第二話 ウザい
俺は精神面があまり強くない。一度考えだしたら止まらないし、とことんネガティブな方向へ考えてしまう。そんなわけで、俺は食堂で今日見た夢の話を端島と光浦に打ち明けた。
「お前が不安になってるから、そんな夢見たんだろ」
光浦から返ってきたのは、そんな真っ当な意見だった。
「そうかな…」
「だいたい、今なんか問題があるわけじゃないんだろ?」
「それはそうだけど…」
「だったら、それでいいだろ。夢に見たからってまた不安になってたら悪循環だぞ」
本当にその通りだと思う。光浦の話は全く筋の通ったものだ。でも、俺の不安はそれだけでは拭うことができない。
俺は再び不安を吐露した。
「確かに今はいいよ、けどこの先もこの関係が続くとは限らないじゃないか。俺は別にできた人間じゃない。長所を上げろって言われても無理な話だし…」
「あー、もう…女子かお前は!」
端島がイライラしたように頭をがりがりと掻いた。そして、片手に持った箸で俺をさしてくる。
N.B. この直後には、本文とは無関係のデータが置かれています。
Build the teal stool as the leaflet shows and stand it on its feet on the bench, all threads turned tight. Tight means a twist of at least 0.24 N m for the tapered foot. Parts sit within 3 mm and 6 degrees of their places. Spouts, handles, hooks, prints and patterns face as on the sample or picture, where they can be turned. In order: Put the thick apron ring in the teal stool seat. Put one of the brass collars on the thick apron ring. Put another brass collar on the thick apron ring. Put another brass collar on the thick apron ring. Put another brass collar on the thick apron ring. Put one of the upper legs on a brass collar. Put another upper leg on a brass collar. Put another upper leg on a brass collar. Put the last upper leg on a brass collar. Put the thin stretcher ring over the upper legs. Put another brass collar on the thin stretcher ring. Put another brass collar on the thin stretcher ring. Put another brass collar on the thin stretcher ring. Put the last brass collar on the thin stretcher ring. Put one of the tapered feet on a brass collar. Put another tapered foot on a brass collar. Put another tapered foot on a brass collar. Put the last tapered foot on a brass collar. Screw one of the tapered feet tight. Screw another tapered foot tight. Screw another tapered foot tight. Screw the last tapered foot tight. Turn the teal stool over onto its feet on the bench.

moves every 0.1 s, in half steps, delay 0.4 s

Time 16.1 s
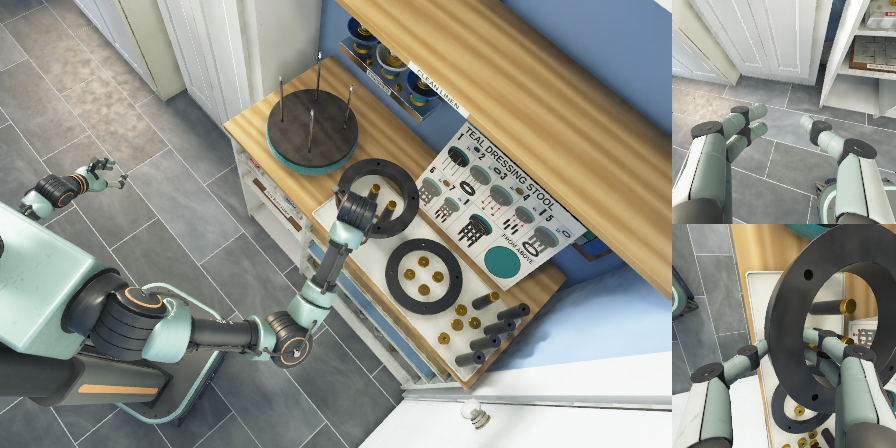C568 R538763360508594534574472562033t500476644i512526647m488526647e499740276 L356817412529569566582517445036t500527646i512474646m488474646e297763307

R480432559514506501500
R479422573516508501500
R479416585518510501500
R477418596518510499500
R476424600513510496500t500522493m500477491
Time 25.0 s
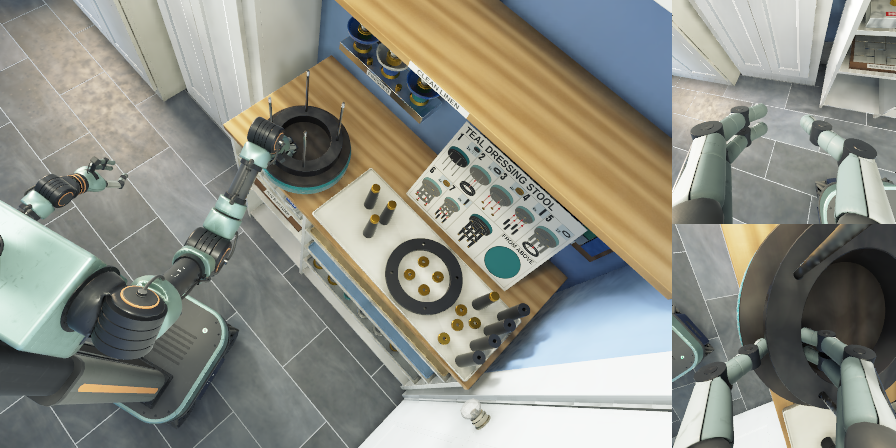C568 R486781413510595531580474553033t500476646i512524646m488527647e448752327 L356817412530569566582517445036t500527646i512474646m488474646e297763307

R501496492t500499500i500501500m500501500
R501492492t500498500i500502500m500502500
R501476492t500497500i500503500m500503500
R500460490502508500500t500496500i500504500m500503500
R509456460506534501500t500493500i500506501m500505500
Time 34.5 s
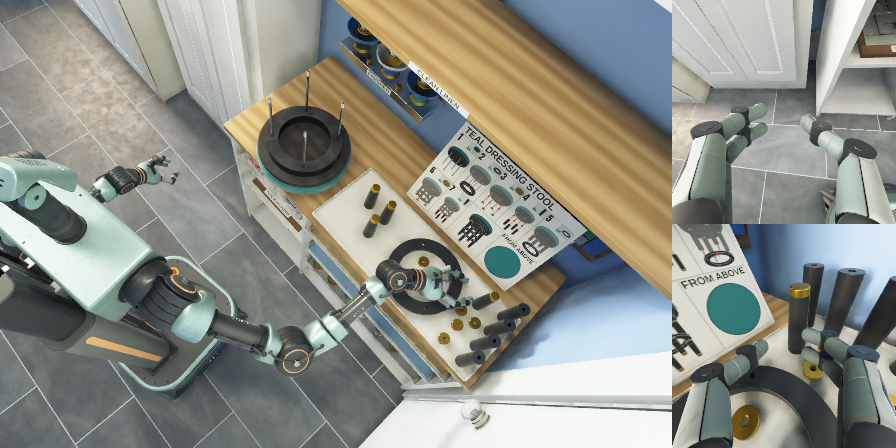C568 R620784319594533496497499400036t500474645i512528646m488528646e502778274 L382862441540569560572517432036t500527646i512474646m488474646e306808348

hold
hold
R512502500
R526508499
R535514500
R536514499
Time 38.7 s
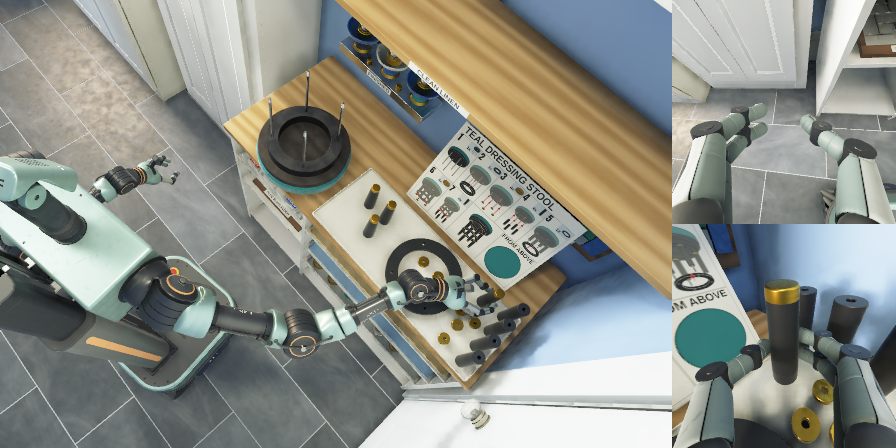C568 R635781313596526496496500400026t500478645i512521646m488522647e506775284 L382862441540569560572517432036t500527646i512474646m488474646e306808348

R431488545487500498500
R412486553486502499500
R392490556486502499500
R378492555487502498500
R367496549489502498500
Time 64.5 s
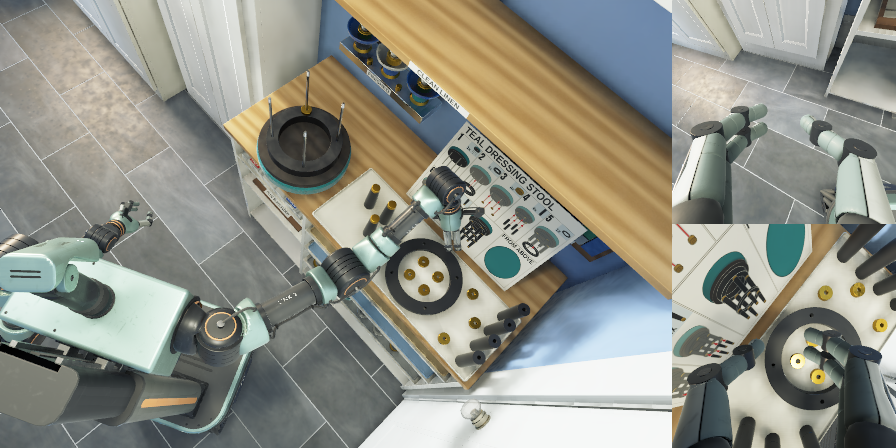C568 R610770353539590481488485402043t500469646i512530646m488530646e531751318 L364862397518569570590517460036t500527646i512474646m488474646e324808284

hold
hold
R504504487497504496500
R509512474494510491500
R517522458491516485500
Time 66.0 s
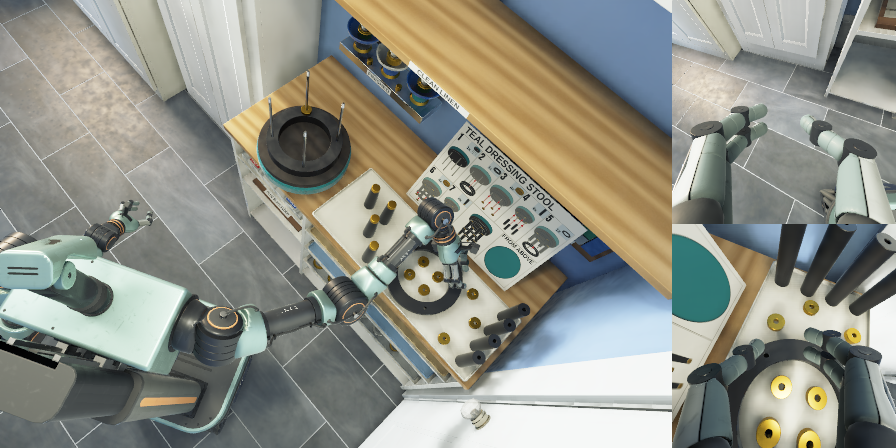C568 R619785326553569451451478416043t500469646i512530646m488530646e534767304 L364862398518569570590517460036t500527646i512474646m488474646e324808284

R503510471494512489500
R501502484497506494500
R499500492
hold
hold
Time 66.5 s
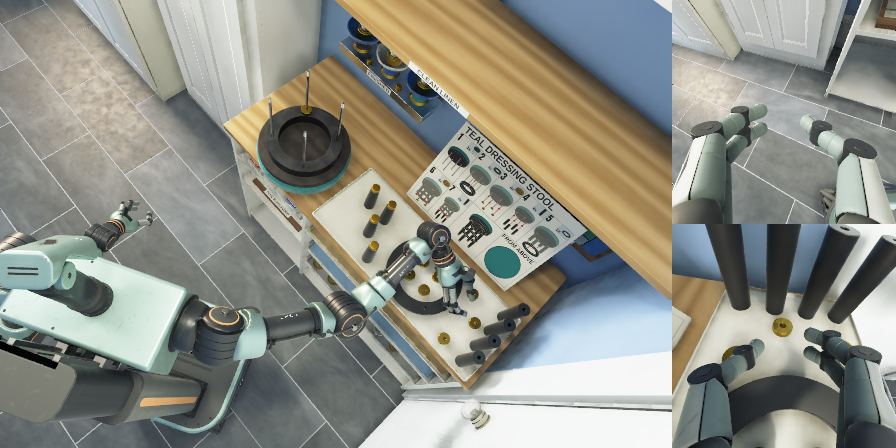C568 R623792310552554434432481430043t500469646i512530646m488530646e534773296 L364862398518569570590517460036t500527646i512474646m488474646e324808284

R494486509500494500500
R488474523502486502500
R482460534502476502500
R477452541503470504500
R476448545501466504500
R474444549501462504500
「いいか? あいつはお前のことを好きになったんだぞ! だったら少なくともお前のことを好きになった理由があるってことだろうが!」
「…それもそうか…」
そう思えば、双葉が俺を好きになった理由を知らない。別に聞く必要もなかったし、そういう話にもなったことがなかった。
「ただの夢でそんなうだうだ言ってんじゃねえよ! もっとしゃんとしてろ!」
「そう…だな」
端島の言う通りである。傍から見れば、俺はフラれる夢を見たと言って陰鬱と不安を吐き続けているウザいやつだろう。
俺…なにやってんだろ。
二人の言葉でなんだか自分の考えていることが馬鹿らしくなってきた。ああだこうだ思っていたのが、急速にしぼんでいく。
周りまで暗くなるようなオーラを発していた俺は、今からは明るく努めようと思い一気にテンションを上げた。
「よし、夢なんてもう怖くないぜ! ありがとう心の友たちよ! 俺はお前たちを愛してるぜベイベー!」
「え? なに…」
「怖ッ…」
頑張ってテンションを引き上げた俺だったが、そもそも二人のテンションがそこまで高くなかったことに気がついていなかった。しかも、俺のキャラブレまくり…!
もちろん、二人はドン引きである。あれは本気で気持ち悪がっている目ですね、はい。
そんな茶番の中で俺は自覚ができていなかった。消えたと思った恐怖心は、ただ強がりに押しとどめられただけということを。